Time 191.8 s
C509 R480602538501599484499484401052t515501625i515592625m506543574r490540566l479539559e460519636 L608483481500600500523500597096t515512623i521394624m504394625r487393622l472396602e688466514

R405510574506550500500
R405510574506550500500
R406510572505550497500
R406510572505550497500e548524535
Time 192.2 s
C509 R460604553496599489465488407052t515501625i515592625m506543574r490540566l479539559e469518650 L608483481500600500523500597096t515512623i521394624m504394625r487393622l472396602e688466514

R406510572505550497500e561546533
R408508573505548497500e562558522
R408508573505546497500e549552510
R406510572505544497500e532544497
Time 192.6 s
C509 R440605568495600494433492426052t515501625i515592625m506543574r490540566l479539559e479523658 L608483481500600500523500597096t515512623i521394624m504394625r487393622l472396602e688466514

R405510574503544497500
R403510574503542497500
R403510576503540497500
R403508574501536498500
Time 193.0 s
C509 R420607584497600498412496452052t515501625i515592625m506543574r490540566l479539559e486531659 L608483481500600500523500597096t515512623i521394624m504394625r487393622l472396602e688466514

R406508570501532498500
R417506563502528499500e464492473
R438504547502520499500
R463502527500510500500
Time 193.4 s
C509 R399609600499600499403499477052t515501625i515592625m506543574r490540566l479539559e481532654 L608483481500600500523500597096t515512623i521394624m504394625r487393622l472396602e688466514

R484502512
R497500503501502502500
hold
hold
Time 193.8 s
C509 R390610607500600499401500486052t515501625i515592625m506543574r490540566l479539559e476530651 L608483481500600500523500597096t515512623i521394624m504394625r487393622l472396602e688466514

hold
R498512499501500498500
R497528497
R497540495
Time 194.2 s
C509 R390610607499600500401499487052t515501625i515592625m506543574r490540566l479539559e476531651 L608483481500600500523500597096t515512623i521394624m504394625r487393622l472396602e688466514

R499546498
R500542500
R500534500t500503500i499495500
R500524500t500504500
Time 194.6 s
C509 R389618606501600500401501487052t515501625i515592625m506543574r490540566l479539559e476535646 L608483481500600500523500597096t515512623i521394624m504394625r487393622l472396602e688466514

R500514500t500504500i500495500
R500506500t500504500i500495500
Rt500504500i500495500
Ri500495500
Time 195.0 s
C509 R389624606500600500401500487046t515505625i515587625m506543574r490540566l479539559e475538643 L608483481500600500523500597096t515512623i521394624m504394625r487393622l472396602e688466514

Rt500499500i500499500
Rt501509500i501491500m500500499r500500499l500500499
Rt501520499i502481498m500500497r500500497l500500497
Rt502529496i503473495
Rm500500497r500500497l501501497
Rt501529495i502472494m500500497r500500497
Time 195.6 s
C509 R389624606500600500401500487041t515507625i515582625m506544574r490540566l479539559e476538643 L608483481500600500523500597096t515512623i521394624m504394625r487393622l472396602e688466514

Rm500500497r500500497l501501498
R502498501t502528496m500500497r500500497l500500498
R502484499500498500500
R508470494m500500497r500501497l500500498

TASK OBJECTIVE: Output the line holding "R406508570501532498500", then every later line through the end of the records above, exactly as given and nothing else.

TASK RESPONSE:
R406508570501532498500
R417506563502528499500e464492473
R438504547502520499500
R463502527500510500500
Time 193.4 s
C509 R399609600499600499403499477052t515501625i515592625m506543574r490540566l479539559e481532654 L608483481500600500523500597096t515512623i521394624m504394625r487393622l472396602e688466514

R484502512
R497500503501502502500
hold
hold
Time 193.8 s
C509 R390610607500600499401500486052t515501625i515592625m506543574r490540566l479539559e476530651 L608483481500600500523500597096t515512623i521394624m504394625r487393622l472396602e688466514

hold
R498512499501500498500
R497528497
R497540495
Time 194.2 s
C509 R390610607499600500401499487052t515501625i515592625m506543574r490540566l479539559e476531651 L608483481500600500523500597096t515512623i521394624m504394625r487393622l472396602e688466514

R499546498
R500542500
R500534500t500503500i499495500
R500524500t500504500
Time 194.6 s
C509 R389618606501600500401501487052t515501625i515592625m506543574r490540566l479539559e476535646 L608483481500600500523500597096t515512623i521394624m504394625r487393622l472396602e688466514

R500514500t500504500i500495500
R500506500t500504500i500495500
Rt500504500i500495500
Ri500495500
Time 195.0 s
C509 R389624606500600500401500487046t515505625i515587625m506543574r490540566l479539559e475538643 L608483481500600500523500597096t515512623i521394624m504394625r487393622l472396602e688466514

Rt500499500i500499500
Rt501509500i501491500m500500499r500500499l500500499
Rt501520499i502481498m500500497r500500497l500500497
Rt502529496i503473495
Rm500500497r500500497l501501497
Rt501529495i502472494m500500497r500500497
Time 195.6 s
C509 R389624606500600500401500487041t515507625i515582625m506544574r490540566l479539559e476538643 L608483481500600500523500597096t515512623i521394624m504394625r487393622l472396602e688466514

Rm500500497r500500497l501501498
R502498501t502528496m500500497r500500497l500500498
R502484499500498500500
R508470494m500500497r500501497l500500498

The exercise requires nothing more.